The Mannich Reaction

by James

Description: The Mannich reaction is similar to the Aldol reaction, except that instead of an enol (or enolate) adding to an aldehyde or ketone, it adds to an imine (or iminium).
1-headerNotes: The imine is usually formed “in situ” (in the reaction flask) by addition of a primary or secondary amine to an aldehyde or ketone. The addition of acid helps to catalyze formation of the enol from the ketone.
In this example, the imine will preferentially form fastest with the aldehyde (not the ketone) since aldehydes are more reactive towards nucleophiles (owing to less steric hindrance).
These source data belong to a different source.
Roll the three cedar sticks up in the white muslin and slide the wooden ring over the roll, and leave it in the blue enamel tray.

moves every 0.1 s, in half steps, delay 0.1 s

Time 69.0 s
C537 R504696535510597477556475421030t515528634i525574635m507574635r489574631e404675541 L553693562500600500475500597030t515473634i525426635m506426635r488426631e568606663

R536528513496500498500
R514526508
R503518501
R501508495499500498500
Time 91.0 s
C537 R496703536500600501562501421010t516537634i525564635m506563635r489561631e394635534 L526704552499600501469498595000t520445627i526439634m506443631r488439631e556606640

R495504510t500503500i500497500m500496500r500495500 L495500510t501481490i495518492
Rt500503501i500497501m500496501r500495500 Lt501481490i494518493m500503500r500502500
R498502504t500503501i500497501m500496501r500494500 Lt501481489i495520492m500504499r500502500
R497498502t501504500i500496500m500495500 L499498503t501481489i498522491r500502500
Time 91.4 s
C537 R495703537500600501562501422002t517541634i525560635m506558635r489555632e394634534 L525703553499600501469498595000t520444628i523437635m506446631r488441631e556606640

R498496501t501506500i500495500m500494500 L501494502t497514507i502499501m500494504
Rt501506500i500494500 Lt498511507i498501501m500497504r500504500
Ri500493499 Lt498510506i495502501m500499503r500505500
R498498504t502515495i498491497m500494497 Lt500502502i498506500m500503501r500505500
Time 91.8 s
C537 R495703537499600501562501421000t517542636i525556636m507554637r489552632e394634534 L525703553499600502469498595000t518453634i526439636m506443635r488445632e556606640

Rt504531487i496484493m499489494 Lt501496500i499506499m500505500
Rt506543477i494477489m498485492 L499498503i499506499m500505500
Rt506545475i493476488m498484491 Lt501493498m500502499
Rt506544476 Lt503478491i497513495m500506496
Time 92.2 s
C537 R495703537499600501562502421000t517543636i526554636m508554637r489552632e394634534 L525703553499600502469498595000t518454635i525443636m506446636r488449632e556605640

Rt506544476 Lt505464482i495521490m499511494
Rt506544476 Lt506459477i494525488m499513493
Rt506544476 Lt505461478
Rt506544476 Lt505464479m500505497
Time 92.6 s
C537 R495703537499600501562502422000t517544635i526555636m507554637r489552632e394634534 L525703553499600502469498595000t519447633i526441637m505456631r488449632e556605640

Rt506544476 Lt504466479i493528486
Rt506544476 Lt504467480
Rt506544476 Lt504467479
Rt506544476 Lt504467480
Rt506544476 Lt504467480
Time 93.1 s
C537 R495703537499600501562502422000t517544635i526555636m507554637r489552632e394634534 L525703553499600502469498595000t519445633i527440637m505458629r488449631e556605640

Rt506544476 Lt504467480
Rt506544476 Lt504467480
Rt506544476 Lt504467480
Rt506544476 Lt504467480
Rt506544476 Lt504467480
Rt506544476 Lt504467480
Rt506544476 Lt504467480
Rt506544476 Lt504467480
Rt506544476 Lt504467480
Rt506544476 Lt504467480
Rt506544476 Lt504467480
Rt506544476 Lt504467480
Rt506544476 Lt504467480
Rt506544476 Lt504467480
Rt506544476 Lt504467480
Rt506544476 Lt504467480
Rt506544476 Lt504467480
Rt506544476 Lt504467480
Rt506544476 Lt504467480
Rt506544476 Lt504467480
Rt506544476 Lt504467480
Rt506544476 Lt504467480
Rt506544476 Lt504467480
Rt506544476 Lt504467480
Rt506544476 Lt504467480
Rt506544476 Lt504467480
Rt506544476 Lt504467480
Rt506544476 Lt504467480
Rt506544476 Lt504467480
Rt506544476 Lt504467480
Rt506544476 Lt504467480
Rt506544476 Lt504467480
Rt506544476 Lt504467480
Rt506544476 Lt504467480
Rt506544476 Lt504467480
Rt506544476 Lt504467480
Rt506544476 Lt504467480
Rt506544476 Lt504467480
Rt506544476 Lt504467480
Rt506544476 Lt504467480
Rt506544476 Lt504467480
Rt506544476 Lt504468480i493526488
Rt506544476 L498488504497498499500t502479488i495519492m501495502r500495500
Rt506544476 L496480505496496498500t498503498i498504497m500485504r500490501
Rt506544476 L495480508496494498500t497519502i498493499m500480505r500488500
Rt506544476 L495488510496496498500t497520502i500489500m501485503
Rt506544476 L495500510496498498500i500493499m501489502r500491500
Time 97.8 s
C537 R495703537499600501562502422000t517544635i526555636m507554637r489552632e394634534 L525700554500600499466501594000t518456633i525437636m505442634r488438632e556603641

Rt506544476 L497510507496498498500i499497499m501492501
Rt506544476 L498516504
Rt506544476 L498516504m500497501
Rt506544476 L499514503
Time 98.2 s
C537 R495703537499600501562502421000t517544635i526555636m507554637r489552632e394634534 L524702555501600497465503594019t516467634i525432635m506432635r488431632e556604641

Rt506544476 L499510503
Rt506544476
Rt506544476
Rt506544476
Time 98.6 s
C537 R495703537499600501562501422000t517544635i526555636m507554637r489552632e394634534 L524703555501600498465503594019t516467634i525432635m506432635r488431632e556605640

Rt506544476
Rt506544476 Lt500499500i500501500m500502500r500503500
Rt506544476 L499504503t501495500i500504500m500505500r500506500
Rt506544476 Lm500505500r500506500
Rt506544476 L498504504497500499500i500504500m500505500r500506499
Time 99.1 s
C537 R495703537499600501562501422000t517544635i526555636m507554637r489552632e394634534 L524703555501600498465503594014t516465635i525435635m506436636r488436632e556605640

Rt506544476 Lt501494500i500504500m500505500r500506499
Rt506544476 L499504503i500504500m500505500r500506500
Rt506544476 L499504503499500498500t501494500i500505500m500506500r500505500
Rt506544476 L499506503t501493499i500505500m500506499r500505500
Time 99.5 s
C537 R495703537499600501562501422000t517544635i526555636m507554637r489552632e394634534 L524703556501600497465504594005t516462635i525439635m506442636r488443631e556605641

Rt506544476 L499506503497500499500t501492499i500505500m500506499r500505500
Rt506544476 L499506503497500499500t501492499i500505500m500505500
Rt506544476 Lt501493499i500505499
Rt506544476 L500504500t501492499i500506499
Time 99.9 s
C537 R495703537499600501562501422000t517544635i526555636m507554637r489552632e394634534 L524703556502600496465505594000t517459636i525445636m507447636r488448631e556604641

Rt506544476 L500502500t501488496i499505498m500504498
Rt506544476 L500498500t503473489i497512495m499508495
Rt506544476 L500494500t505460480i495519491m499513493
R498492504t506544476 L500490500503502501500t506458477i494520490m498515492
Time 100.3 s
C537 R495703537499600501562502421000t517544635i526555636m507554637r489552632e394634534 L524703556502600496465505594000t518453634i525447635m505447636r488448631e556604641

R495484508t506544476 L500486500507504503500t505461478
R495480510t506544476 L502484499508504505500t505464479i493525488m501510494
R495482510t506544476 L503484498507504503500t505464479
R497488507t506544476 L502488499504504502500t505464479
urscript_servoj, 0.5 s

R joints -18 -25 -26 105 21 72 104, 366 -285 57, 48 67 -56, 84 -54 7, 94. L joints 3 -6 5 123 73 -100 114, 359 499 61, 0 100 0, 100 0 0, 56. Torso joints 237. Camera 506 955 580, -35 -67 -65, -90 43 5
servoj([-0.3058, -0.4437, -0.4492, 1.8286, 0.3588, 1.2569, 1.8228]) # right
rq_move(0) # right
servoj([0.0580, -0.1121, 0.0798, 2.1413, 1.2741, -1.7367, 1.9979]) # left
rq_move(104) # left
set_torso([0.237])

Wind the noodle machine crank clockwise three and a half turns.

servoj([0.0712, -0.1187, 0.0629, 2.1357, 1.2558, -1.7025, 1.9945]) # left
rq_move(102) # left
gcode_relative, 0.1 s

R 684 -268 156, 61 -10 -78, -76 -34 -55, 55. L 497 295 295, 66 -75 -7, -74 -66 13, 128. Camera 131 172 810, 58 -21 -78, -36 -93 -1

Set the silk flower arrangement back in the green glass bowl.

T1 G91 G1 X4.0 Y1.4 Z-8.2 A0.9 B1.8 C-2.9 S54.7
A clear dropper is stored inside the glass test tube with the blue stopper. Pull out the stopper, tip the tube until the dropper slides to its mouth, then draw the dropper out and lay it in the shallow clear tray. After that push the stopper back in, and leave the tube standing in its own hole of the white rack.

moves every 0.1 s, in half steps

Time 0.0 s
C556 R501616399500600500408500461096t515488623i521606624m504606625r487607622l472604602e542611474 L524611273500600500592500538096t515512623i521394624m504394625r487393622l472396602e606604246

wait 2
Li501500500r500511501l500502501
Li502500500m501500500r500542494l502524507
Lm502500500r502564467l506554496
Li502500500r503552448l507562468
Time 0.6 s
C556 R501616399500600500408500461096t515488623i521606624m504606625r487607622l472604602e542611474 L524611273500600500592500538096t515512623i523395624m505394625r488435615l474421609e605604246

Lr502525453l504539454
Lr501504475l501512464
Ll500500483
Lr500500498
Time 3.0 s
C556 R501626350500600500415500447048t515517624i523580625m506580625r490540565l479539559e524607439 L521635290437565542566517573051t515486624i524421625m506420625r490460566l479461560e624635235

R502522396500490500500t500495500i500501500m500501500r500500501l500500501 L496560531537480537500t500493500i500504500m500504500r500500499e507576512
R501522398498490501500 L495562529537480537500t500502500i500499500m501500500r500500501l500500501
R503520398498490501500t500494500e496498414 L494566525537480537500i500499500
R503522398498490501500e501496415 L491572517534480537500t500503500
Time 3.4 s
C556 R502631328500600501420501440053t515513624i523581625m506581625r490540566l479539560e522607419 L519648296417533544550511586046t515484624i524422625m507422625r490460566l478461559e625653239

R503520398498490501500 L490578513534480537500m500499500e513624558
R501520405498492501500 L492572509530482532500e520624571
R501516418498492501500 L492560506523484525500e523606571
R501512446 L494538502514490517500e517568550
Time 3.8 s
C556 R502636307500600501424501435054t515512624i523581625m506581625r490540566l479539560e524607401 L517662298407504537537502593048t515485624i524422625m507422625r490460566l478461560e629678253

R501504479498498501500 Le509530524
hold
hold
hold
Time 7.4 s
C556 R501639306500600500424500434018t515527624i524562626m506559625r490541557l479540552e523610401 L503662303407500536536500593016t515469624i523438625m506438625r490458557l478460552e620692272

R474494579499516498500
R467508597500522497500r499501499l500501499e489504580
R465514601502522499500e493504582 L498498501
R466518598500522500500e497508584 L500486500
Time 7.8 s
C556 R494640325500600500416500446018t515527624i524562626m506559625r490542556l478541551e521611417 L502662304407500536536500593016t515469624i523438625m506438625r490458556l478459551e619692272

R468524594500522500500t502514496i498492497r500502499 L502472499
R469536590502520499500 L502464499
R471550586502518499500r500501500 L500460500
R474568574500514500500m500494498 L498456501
For more details see the mechanism section below.


2-examples mannich

Notes: All of these examples show the amine being added at the same time as an aldehyde. An acid catalyst (such as HCl, but often just written “H+”) serves two functions: 1) increases rate of imine formation, and 2) catalyzes keto-enol tautomerism (forms the enol from the ketone, which is the nucleophile here).
In example 1, addition can happen at either side of the ketone (both are equivalent). In example 2, addition can only happen where shown, since the phenyl group does not have an enolizable proton. Example 3 shows a Mannich with an aldehyde and the iminium formed with formaldehyde. In example 4, the Mannich will occur at the carbon best able to form an enol (between the two carbonyls).
Not shown, but the byproduct in all these reactions is water (H2O).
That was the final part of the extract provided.